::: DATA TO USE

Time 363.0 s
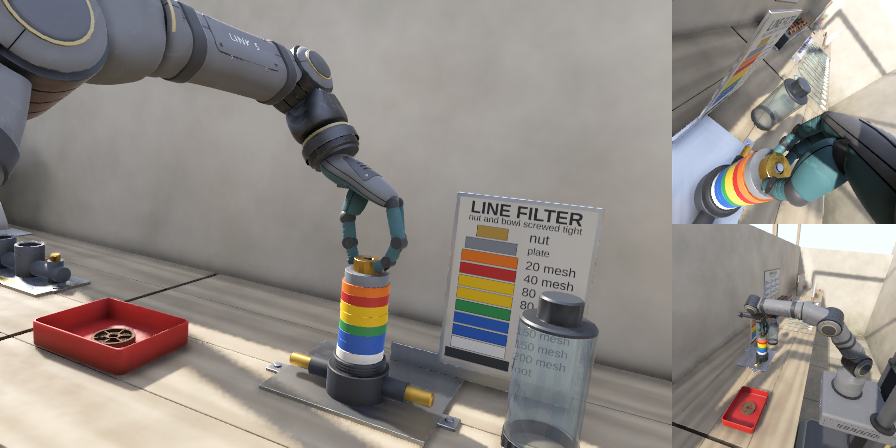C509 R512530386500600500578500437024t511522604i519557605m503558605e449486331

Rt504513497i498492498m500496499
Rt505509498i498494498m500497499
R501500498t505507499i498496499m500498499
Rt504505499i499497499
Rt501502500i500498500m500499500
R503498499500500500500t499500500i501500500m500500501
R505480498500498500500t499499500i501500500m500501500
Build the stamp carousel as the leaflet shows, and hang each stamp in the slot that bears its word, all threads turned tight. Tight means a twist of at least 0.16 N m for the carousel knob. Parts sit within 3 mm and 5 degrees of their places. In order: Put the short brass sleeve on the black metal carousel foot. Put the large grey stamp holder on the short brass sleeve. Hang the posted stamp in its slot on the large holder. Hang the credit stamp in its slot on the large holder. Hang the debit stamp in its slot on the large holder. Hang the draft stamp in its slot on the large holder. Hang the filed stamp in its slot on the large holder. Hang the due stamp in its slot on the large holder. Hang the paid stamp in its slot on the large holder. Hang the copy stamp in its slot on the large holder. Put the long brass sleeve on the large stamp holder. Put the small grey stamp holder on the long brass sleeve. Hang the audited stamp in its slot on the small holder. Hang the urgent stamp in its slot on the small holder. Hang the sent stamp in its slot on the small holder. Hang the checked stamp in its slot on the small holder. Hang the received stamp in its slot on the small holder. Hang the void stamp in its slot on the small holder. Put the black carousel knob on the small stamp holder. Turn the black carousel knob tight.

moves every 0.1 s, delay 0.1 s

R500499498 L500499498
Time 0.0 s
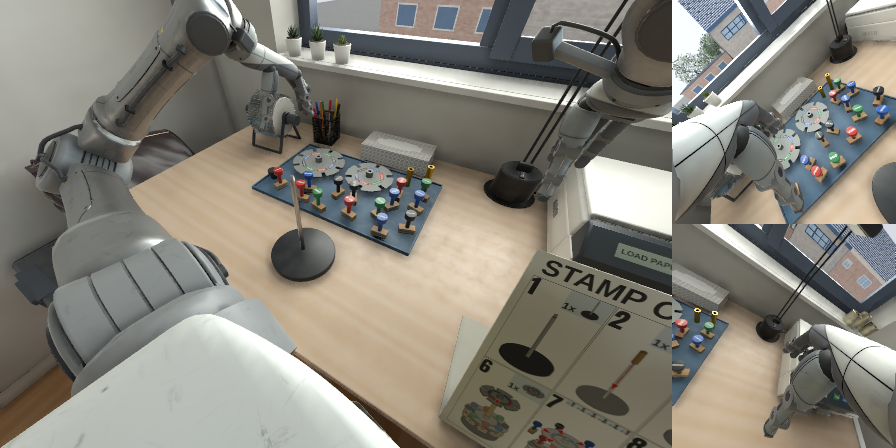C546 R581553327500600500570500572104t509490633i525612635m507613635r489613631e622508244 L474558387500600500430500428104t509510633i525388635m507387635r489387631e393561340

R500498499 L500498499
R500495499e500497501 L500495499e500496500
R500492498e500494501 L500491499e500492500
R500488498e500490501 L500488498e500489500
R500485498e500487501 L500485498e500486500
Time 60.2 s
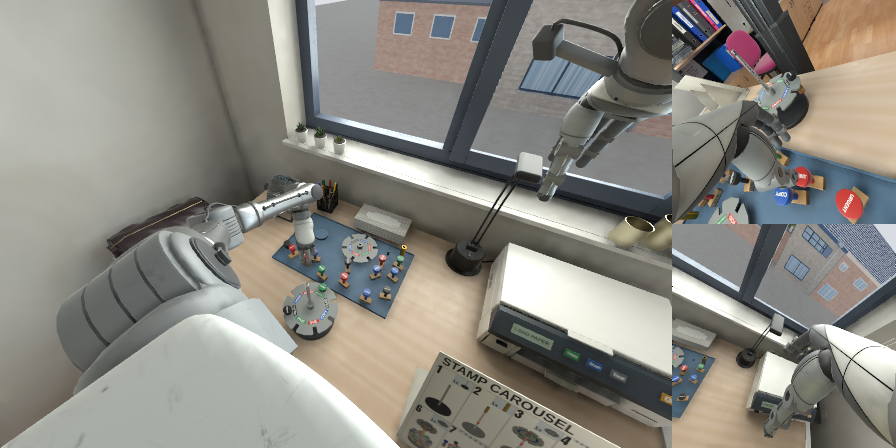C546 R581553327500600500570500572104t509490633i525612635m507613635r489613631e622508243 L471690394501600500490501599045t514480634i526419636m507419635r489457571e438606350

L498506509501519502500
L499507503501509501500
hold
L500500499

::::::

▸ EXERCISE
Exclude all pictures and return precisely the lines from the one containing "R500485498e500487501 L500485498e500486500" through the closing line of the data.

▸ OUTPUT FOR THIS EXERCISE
R500485498e500487501 L500485498e500486500
Time 60.2 s
C546 R581553327500600500570500572104t509490633i525612635m507613635r489613631e622508243 L471690394501600500490501599045t514480634i526419636m507419635r489457571e438606350

L498506509501519502500
L499507503501509501500
hold
L500500499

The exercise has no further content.